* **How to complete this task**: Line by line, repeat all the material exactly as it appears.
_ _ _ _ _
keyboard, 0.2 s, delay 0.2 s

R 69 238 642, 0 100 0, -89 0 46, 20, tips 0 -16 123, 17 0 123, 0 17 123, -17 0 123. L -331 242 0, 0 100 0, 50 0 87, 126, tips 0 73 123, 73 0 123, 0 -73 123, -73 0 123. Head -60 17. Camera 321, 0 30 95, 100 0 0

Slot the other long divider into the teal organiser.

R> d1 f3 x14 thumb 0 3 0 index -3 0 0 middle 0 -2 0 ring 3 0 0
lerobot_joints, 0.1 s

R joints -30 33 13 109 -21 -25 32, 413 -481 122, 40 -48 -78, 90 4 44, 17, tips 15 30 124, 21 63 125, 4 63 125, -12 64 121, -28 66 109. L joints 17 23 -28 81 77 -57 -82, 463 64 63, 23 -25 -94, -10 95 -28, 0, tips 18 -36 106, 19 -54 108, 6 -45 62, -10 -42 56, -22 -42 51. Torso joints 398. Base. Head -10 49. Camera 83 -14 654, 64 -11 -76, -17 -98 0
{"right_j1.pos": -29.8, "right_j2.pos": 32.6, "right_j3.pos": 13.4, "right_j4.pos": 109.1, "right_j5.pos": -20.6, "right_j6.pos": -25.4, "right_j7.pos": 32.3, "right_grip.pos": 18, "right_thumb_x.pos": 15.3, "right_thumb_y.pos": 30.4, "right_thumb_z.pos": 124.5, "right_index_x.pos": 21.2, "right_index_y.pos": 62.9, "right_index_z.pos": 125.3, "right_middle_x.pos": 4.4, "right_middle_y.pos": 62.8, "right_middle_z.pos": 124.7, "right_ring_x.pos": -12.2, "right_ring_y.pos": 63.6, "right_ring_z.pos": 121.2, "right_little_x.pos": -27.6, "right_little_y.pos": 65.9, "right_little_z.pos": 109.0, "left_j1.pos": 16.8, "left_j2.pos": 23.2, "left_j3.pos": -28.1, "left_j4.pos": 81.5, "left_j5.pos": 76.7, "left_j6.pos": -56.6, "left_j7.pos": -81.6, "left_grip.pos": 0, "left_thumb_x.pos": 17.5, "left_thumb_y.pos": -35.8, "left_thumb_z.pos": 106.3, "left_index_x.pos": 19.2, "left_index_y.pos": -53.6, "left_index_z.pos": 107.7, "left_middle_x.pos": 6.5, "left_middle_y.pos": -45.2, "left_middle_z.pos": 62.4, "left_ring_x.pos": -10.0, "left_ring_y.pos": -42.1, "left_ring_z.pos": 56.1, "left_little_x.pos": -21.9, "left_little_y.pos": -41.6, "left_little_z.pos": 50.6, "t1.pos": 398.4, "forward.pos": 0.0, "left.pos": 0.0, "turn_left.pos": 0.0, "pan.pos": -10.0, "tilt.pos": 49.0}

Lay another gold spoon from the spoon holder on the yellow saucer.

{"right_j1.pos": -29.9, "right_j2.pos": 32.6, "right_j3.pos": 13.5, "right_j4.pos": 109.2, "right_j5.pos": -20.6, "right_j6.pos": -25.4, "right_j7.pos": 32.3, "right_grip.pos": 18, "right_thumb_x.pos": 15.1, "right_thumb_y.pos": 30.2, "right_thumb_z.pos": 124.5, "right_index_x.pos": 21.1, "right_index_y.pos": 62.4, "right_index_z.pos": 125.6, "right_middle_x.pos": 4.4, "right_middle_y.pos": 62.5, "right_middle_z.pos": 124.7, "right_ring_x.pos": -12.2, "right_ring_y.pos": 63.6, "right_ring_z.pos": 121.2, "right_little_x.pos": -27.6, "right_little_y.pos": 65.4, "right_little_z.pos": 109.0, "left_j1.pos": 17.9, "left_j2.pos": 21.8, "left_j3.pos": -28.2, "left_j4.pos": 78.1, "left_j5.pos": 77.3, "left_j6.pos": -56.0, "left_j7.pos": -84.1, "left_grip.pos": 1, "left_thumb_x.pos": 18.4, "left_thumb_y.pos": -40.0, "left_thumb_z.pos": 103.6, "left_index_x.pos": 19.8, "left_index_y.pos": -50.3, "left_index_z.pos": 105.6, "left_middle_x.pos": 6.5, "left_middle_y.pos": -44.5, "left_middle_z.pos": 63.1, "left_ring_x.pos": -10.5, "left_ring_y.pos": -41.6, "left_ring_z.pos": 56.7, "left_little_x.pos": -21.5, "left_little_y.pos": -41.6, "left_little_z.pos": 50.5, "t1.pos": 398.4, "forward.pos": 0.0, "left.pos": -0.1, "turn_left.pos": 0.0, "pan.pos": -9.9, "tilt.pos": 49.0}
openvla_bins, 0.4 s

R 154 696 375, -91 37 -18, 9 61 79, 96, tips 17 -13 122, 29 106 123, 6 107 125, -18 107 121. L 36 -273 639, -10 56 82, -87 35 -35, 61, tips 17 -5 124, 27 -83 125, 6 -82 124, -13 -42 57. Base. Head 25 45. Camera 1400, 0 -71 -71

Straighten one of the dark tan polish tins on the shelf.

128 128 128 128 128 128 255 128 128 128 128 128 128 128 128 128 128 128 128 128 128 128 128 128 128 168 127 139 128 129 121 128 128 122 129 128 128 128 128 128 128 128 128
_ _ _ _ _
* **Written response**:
keyboard, 0.2 s, delay 0.2 s

R 69 238 642, 0 100 0, -89 0 46, 20, tips 0 -16 123, 17 0 123, 0 17 123, -17 0 123. L -331 242 0, 0 100 0, 50 0 87, 126, tips 0 73 123, 73 0 123, 0 -73 123, -73 0 123. Head -60 17. Camera 321, 0 30 95, 100 0 0

Slot the other long divider into the teal organiser.

R> d1 f3 x14 thumb 0 3 0 index -3 0 0 middle 0 -2 0 ring 3 0 0
lerobot_joints, 0.1 s

R joints -30 33 13 109 -21 -25 32, 413 -481 122, 40 -48 -78, 90 4 44, 17, tips 15 30 124, 21 63 125, 4 63 125, -12 64 121, -28 66 109. L joints 17 23 -28 81 77 -57 -82, 463 64 63, 23 -25 -94, -10 95 -28, 0, tips 18 -36 106, 19 -54 108, 6 -45 62, -10 -42 56, -22 -42 51. Torso joints 398. Base. Head -10 49. Camera 83 -14 654, 64 -11 -76, -17 -98 0
{"right_j1.pos": -29.8, "right_j2.pos": 32.6, "right_j3.pos": 13.4, "right_j4.pos": 109.1, "right_j5.pos": -20.6, "right_j6.pos": -25.4, "right_j7.pos": 32.3, "right_grip.pos": 18, "right_thumb_x.pos": 15.3, "right_thumb_y.pos": 30.4, "right_thumb_z.pos": 124.5, "right_index_x.pos": 21.2, "right_index_y.pos": 62.9, "right_index_z.pos": 125.3, "right_middle_x.pos": 4.4, "right_middle_y.pos": 62.8, "right_middle_z.pos": 124.7, "right_ring_x.pos": -12.2, "right_ring_y.pos": 63.6, "right_ring_z.pos": 121.2, "right_little_x.pos": -27.6, "right_little_y.pos": 65.9, "right_little_z.pos": 109.0, "left_j1.pos": 16.8, "left_j2.pos": 23.2, "left_j3.pos": -28.1, "left_j4.pos": 81.5, "left_j5.pos": 76.7, "left_j6.pos": -56.6, "left_j7.pos": -81.6, "left_grip.pos": 0, "left_thumb_x.pos": 17.5, "left_thumb_y.pos": -35.8, "left_thumb_z.pos": 106.3, "left_index_x.pos": 19.2, "left_index_y.pos": -53.6, "left_index_z.pos": 107.7, "left_middle_x.pos": 6.5, "left_middle_y.pos": -45.2, "left_middle_z.pos": 62.4, "left_ring_x.pos": -10.0, "left_ring_y.pos": -42.1, "left_ring_z.pos": 56.1, "left_little_x.pos": -21.9, "left_little_y.pos": -41.6, "left_little_z.pos": 50.6, "t1.pos": 398.4, "forward.pos": 0.0, "left.pos": 0.0, "turn_left.pos": 0.0, "pan.pos": -10.0, "tilt.pos": 49.0}

Lay another gold spoon from the spoon holder on the yellow saucer.

{"right_j1.pos": -29.9, "right_j2.pos": 32.6, "right_j3.pos": 13.5, "right_j4.pos": 109.2, "right_j5.pos": -20.6, "right_j6.pos": -25.4, "right_j7.pos": 32.3, "right_grip.pos": 18, "right_thumb_x.pos": 15.1, "right_thumb_y.pos": 30.2, "right_thumb_z.pos": 124.5, "right_index_x.pos": 21.1, "right_index_y.pos": 62.4, "right_index_z.pos": 125.6, "right_middle_x.pos": 4.4, "right_middle_y.pos": 62.5, "right_middle_z.pos": 124.7, "right_ring_x.pos": -12.2, "right_ring_y.pos": 63.6, "right_ring_z.pos": 121.2, "right_little_x.pos": -27.6, "right_little_y.pos": 65.4, "right_little_z.pos": 109.0, "left_j1.pos": 17.9, "left_j2.pos": 21.8, "left_j3.pos": -28.2, "left_j4.pos": 78.1, "left_j5.pos": 77.3, "left_j6.pos": -56.0, "left_j7.pos": -84.1, "left_grip.pos": 1, "left_thumb_x.pos": 18.4, "left_thumb_y.pos": -40.0, "left_thumb_z.pos": 103.6, "left_index_x.pos": 19.8, "left_index_y.pos": -50.3, "left_index_z.pos": 105.6, "left_middle_x.pos": 6.5, "left_middle_y.pos": -44.5, "left_middle_z.pos": 63.1, "left_ring_x.pos": -10.5, "left_ring_y.pos": -41.6, "left_ring_z.pos": 56.7, "left_little_x.pos": -21.5, "left_little_y.pos": -41.6, "left_little_z.pos": 50.5, "t1.pos": 398.4, "forward.pos": 0.0, "left.pos": -0.1, "turn_left.pos": 0.0, "pan.pos": -9.9, "tilt.pos": 49.0}
openvla_bins, 0.4 s

R 154 696 375, -91 37 -18, 9 61 79, 96, tips 17 -13 122, 29 106 123, 6 107 125, -18 107 121. L 36 -273 639, -10 56 82, -87 35 -35, 61, tips 17 -5 124, 27 -83 125, 6 -82 124, -13 -42 57. Base. Head 25 45. Camera 1400, 0 -71 -71

Straighten one of the dark tan polish tins on the shelf.

128 128 128 128 128 128 255 128 128 128 128 128 128 128 128 128 128 128 128 128 128 128 128 128 128 168 127 139 128 129 121 128 128 122 129 128 128 128 128 128 128 128 128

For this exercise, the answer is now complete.